For 40 years, Alaskans have opened their mailbox to find a check waiting for them, a piece of black gold at their feet. This is Alaska’s Permanent Fund, funded by state oil revenues and paid annually to all Alaskans. We are currently in a resource rush of a different kind, with companies hawking bits instead of oil. It’s generative AI.
Everyone is talking about new AI technologies such as ChatGPT, and AI companies tout their incredible capabilities. But they don’t talk about how that power comes from all of us. You can’t sell anything without our writing and photos that AI companies use to train their models. Big tech companies are now taking the jobs of American citizens and pocketing the proceeds without our knowledge or consent and without licenses.
We have a duty to profit from the data that powers AI today, and we have a way to make it happen. We call this the AI dividend.
Our proposal is simple and reminiscent of Alaska’s plan. When big tech companies generate output from generative AI trained on public data, they pay a small license fee per word, pixel, or related unit of data. These fees will be donated to the AI Dividend Fund. Every few months, the Department of Commerce would divide the entire fund equally and send it to all residents of the country. that’s it.
No reason to make it any more complicated. Generative AI requires a variety of data. This means that we are all valuable, not just those who are professional, prolific, or good writers. Given that even the companies themselves don’t really know how their models work, figuring out who contributed which words the AI outputs will be difficult and invasive. Paying dividends in proportion to the words and images people produce will only incentivize people to generate endless mockery, and worse, use AI to generate that mockery. increase. A key takeaway for big techs is that if their AI models were created using public data, they would have to pay the fund. If you are an American, your salary will be paid from the fund.
The plan waives fees for hobbyists and small businesses in the United States. Only big tech companies with significant revenues will be required to contribute to the fund. And you pay at the point of generated AI output, such as ChatGPT, Bing, Bard, or for embedded use in third-party services via application programming interfaces.
Our proposal also includes a compulsory licensing scheme. By agreeing to pay for the fund, AI companies receive a license to use public data when training AI. Of course, this is not superseded by normal copyright law. It’s another matter if models start creating copyrighted material that goes beyond fair use.
Using today’s numbers, we get: License fees can be as low as $0.001 per AI-generated word. Similar charges apply to other categories of generated AI output, such as images. It’s not a lot, but it adds up. With most of the big tech companies starting to integrate generative AI into their products, these fees represent hundreds of dollars per year in dividend payouts for her.
The idea of paying for data is nothing new, and some companies have tried to do it themselves for opted-in users. And the idea of people being rewarded for their use of resources predates the Alaska Oil Fund. But generative AI is different. AI, like it or not, uses data from all of us, is ubiquitous, and potentially very valuable. It would cost a big tech company from scratch to create synthetic data equivalent to ours, and the synthetic data output would almost certainly be worse. They can’t make good AI without us.
Our plans will apply to generative AI used in the United States. Also, dividends are only issued to Americans. Other countries can create their own versions and apply similar fees to AI used within their borders. Countries can manage their own AI policies, much like an American company collects VAT on services sold in Europe but not in Europe.

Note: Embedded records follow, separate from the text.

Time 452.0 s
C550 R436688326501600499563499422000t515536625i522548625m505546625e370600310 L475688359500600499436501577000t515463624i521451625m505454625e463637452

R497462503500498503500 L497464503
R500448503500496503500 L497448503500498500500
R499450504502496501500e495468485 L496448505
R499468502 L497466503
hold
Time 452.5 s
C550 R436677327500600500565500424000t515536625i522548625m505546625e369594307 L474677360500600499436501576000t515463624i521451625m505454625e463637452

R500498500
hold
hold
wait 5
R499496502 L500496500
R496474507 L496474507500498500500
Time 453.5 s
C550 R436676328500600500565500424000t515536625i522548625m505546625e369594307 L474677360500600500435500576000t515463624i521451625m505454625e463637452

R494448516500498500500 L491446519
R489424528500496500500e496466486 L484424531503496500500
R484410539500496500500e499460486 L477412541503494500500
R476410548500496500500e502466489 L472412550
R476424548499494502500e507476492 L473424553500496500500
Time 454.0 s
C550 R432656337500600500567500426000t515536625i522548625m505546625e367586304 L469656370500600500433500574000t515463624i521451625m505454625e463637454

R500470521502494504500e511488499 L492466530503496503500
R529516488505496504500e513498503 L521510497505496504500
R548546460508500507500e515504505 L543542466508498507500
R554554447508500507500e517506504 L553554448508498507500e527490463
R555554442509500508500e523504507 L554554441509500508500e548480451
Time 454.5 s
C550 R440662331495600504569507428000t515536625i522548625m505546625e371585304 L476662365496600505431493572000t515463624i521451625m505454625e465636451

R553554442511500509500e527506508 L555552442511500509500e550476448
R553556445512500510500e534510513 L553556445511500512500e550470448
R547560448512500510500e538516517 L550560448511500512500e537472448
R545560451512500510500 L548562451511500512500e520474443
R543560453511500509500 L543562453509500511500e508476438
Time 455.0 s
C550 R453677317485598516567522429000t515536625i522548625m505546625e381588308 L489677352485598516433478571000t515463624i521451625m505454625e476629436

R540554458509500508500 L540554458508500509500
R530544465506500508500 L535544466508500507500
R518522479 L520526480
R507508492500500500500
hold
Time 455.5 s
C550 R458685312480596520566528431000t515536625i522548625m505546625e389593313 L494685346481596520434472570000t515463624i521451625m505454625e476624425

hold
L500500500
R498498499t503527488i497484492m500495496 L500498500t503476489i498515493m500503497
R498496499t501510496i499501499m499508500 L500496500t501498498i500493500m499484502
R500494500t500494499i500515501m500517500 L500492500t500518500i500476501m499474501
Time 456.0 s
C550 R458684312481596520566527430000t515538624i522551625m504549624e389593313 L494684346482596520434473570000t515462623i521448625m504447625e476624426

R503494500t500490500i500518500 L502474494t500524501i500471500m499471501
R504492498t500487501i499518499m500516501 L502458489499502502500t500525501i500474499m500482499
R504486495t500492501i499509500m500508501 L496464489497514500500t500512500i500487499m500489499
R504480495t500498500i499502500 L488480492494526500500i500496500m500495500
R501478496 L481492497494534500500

Don’t get me wrong. This is not an attempt to stifle this nascent technology. Generative AI has interesting, valuable, and perhaps transformative uses, and this policy is aligned with that future. Even factoring in AI dividend fees, generative AI is going to be cheap, and even cheaper as technology improves. There are also risks (both mundane and esoteric) posed by AI, and governments may need to develop policies to remediate the harm caused.
Our plan does not guarantee that the development of AI will be free of downsides, but we hope that all Americans will share the positives, especially since this new technology would not be possible without our contributions. I guarantee you will.
This essay was written with Bharath Raghavan and was previously published on Politico.com.